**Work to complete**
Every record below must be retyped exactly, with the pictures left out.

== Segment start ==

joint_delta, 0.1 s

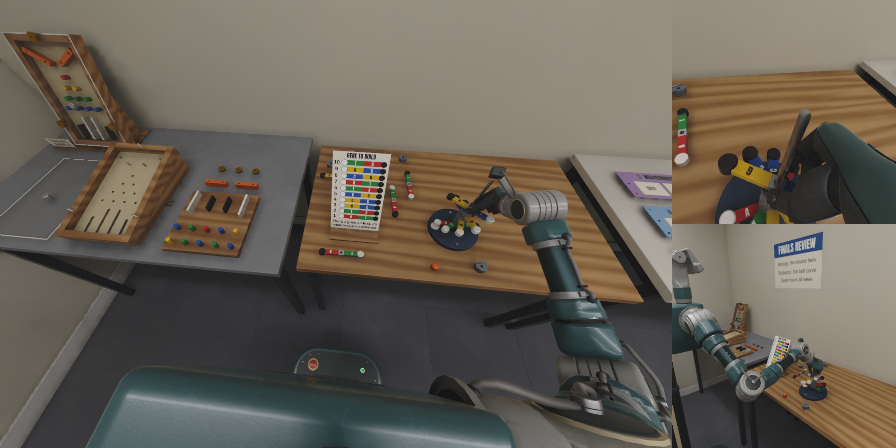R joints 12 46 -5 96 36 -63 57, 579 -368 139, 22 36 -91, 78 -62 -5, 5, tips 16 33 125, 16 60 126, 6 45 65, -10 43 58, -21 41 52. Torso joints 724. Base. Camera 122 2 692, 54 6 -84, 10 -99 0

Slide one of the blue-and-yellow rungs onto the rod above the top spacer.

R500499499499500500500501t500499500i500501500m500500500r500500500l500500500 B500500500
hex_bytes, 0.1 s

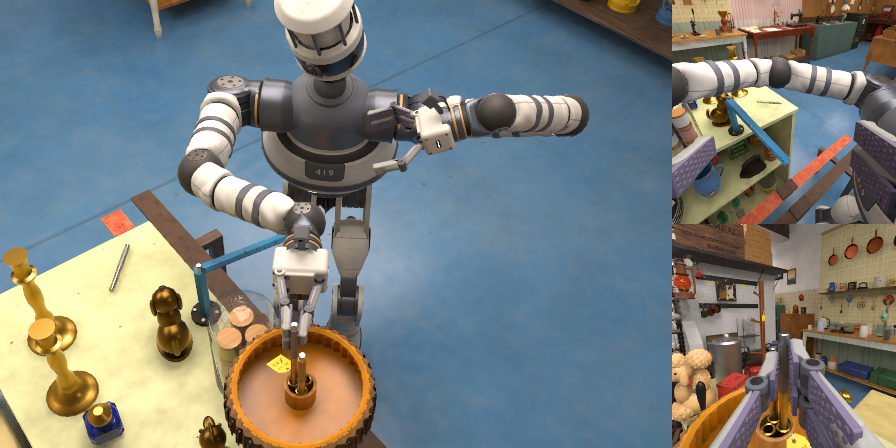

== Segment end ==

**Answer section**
joint_delta, 0.1 s

R joints 12 46 -5 96 36 -63 57, 579 -368 139, 22 36 -91, 78 -62 -5, 5, tips 16 33 125, 16 60 126, 6 45 65, -10 43 58, -21 41 52. Torso joints 724. Base. Camera 122 2 692, 54 6 -84, 10 -99 0

Slide one of the blue-and-yellow rungs onto the rod above the top spacer.

R500499499499500500500501t500499500i500501500m500500500r500500500l500500500 B500500500
hex_bytes, 0.1 s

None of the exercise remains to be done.